Waren die reichsten St.Galler im 16. Jahrhundert Sklavenhändler? Solchen und vielen weiteren Fragen geht das St.Galler Stadtarchiv im postkolonialen Themenmonat nach.  

Die Marie-Séraphique, eingesetzt im transatlantischen Sklavenhandel im 18. Jahrhundert, fährt im Herbst 2023 über den Bodensee. (Bild: pd, Fotografie Sarah Montani, Bildmontage Andreas Butz und Daniela Saravo)

Distinguiertere Vertreter:innen praktizierter Geschichtswissenschaften mögen die Nase rümpfen ob des «Modethemas», dem sich das Stadtarchiv der Ortsbürgergemeinde St.Gallen aktuell verschrieben hat. Dabei sprechen viele Gründe dafür, sich mit der bislang weitgehend unerforschten frühkolonialen Vergangenheit der Bodenseeregion auseinanderzusetzen.

Nicole Stadelmann und Rezia Krauer vom Stadtarchiv haben in ihren Archivbeständen – für sie selber überraschend – diverse Belege für die bereits im 16. Jahrhundert weitverzweigten Verflechtungen von St.Galler Kaufleuten in den weltweiten Kolonial- und Sklavenhandel entdeckt. Nun organisieren sie dazu einen Themenmonat (eigentlich zwei Monate: April und Mai) mit einem bunten Strauss an Veranstaltungen.

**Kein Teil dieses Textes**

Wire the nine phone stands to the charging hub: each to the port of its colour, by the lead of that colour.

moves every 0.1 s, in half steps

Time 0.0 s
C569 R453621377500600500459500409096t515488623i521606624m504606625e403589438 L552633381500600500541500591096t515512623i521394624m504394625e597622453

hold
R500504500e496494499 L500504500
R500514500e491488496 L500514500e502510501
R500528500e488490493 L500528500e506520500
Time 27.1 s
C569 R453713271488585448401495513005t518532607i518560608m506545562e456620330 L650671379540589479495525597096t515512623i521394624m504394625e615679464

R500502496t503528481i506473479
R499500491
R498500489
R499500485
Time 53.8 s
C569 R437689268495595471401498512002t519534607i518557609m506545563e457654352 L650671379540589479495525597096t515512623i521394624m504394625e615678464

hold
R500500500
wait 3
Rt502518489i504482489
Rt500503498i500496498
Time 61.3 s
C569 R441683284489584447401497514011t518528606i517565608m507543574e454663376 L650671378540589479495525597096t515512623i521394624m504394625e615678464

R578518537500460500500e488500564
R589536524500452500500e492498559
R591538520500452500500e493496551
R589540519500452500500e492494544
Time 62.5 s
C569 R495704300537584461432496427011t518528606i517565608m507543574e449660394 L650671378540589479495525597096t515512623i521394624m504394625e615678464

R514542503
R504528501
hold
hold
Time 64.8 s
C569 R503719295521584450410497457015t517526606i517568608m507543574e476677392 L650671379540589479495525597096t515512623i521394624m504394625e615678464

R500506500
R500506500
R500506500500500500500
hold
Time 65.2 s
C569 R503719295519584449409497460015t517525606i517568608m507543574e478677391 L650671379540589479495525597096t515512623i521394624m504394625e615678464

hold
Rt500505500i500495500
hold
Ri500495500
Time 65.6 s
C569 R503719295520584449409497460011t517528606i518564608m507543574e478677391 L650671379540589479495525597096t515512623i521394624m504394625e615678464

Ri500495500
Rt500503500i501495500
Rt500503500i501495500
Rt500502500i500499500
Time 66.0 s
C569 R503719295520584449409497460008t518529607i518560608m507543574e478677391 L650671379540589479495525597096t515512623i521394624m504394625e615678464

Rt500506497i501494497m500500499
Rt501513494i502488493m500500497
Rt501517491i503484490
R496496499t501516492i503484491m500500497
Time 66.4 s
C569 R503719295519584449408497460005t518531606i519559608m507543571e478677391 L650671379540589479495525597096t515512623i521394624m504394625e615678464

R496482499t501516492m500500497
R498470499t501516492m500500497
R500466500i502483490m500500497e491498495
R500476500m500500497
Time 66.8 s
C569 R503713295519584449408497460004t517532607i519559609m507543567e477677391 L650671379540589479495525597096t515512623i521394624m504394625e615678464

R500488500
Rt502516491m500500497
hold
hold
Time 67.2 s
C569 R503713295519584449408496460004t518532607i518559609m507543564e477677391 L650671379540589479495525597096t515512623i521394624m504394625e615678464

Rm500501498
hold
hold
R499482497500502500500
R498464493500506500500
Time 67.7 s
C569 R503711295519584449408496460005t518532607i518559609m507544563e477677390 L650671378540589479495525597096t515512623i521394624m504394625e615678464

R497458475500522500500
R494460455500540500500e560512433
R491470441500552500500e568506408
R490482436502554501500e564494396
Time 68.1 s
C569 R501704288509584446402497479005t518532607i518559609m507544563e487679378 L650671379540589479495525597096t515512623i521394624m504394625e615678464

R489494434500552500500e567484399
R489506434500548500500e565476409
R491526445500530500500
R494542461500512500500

Ausgangspunkt dafür war die Ausstellung «Stoff. Blut. Gold.» über die Beteiligung von Konstanzer Kaufleuten am transatlantischen Sklaven- und Kolonialhandel des 16. Jahrhunderts, die 2021 im Richental-Saal in Konstanz gezeigt wurde. Die ursprüngliche Idee war, diese Ausstellung nach St.Gallen zu holen und sie um ein St.Galler Kapitel zu erweitern.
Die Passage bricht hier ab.